Ayaklarımı uzatacak, romanın keyfini çıkaracaktım...
Fakat... Heyhat!
Neden mi heyhat? Anlatayım...
* * *
Yağmurlu bir gündü...
Yani hava koşulları, bir aşk romanı için fazlasıyla uygundu...
Kahvemi aldım, ayaklarımı uzattım ve başladım romanı okumaya...
20 sayfa kadar ilerlemiş, Leyla'dan geçme faslına girmiş, romandaki aşk olayına hafiften dalmaya başlamıştım ki...
Agah Hun'un sesine benzeyen bir ulvi ses, yücelerden ve derinlerden bana şöyle seslendi:
"Oğlum dikkat et... Elindeki her ne kadar bir aşk romanı olsa da Kerime Nadir romanı değil... Üstünü başını düzelt... Gafletten uyan... Öyle fazla kaptırma kendini... Boru değil, Nobel almış bir yazarın kitabını okuyorsun..."

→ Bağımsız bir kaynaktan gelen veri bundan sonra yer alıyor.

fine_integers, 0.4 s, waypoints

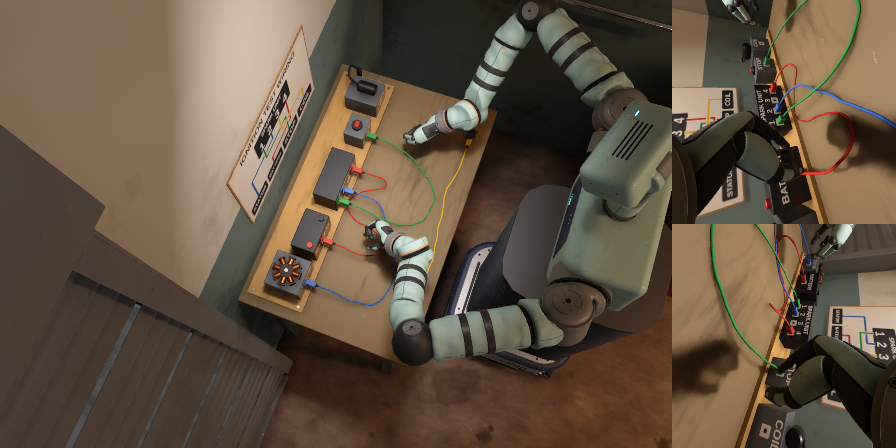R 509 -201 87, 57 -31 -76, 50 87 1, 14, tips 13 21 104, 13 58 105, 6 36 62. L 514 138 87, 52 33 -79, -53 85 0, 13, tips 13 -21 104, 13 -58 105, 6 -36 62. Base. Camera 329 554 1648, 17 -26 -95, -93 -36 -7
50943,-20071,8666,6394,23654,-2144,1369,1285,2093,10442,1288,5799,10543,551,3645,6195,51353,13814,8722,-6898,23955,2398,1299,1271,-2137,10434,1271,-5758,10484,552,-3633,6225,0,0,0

Bu ekolu sesle kendime geldim...
Gözlerimi kapatıp, "Kerime Nadir değil Orhan Pamuk / Kerime Nadir değil Orhan Pamuk" diye bir süre sayıkladım...

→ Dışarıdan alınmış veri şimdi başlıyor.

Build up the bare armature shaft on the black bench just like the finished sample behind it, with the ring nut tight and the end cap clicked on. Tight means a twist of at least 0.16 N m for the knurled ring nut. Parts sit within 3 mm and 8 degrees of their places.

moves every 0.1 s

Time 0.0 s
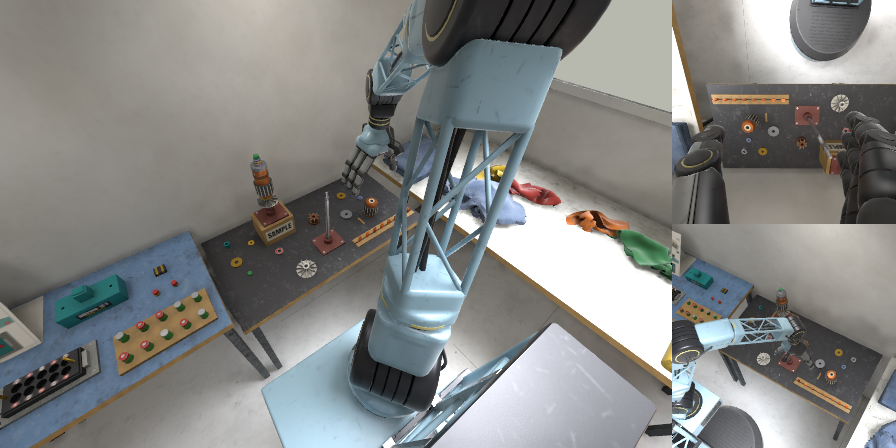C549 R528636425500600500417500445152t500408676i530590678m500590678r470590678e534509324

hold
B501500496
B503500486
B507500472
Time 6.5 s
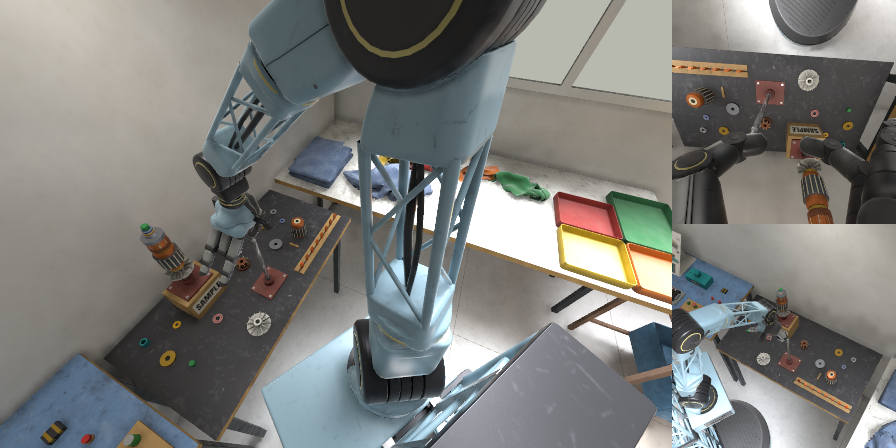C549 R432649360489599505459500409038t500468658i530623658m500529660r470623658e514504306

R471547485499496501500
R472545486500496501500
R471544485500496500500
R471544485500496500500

Sonra yeniden başladım okumaya...
Tam "Nobel almış yazar" baskısını üzerimden atmış ve 50 sayfa kadar ilerlemişken...
Bu kez "hinoğlu hin" bir külyutmazın sesi geldi derinlerden:
"Öyle hemen geçip gitme... Cümle kuruluşlarındaki çarpıklıkları yakala... İfade bozukluklarını sapta... Türkçe hatalarını bul... Kurgudaki sorunlara dikkat kesil... Boru değil, Nobel almış bir yazarın açıklarını bulacaksın."
Hayda!
Bu sefer de "çokbilmiş bir editör" havasına girmeyeyim mi?
Uzun cümlelere takla attırmalar...
"Bu cümle öyle değil böyle kurulsa daha iyi olurdu" falan diyerek işgüzarlıklar yapmalar...

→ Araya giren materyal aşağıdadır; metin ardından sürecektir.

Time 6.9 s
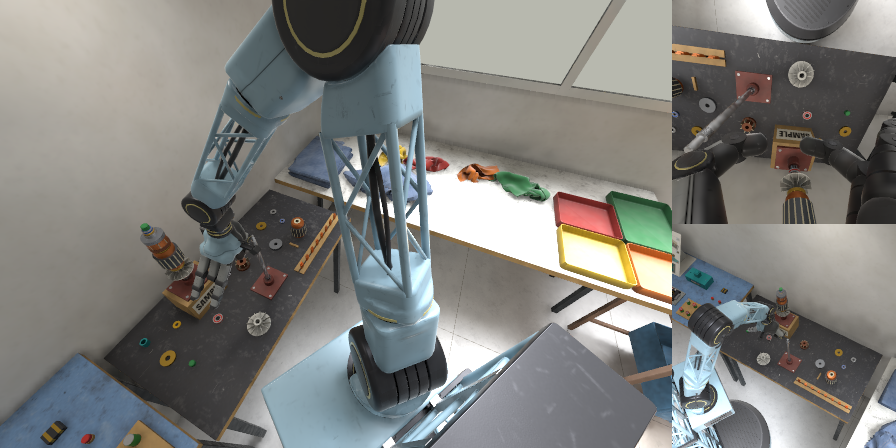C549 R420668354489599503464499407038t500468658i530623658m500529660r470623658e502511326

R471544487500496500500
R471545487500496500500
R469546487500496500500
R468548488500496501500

O sözcüğün yerine bu sözcüğü koymalar...
Bu arada "hikaye" elimden kaçıp gidiverdi...
"Kemal kimdi? Füsun kimdi?" diye çırpınıp durmaya başladım...
Romanla arama giren...
"Bu kitap kaç satmıştır acaba?", "Masumiyet Müzesi kaç yılında kurulacak?", "Müzenin ilk müdürü kim olacak?", "Orhan Bey bu kitaptan kaç lira kaldırmıştır?", "Bakalım yine oryantalistlik mi yaptı?" türünden gerekli gereksiz soruları saymıyorum bile...
* * *
Buradan hem Orhan Pamuk'a, hem de "vıdı vıdı" yapanlara seslenmek isterim:
Beyler... Bayanlar...
Lütfen biraz sakin olur musunuz? Biraz susar mısınız? Biraz kenara çekilir misiniz? Bizi romanla baş başa bırakabilir misiniz?
Görmüyor musunuz?
Yoğunlaşamıyoruz yahu!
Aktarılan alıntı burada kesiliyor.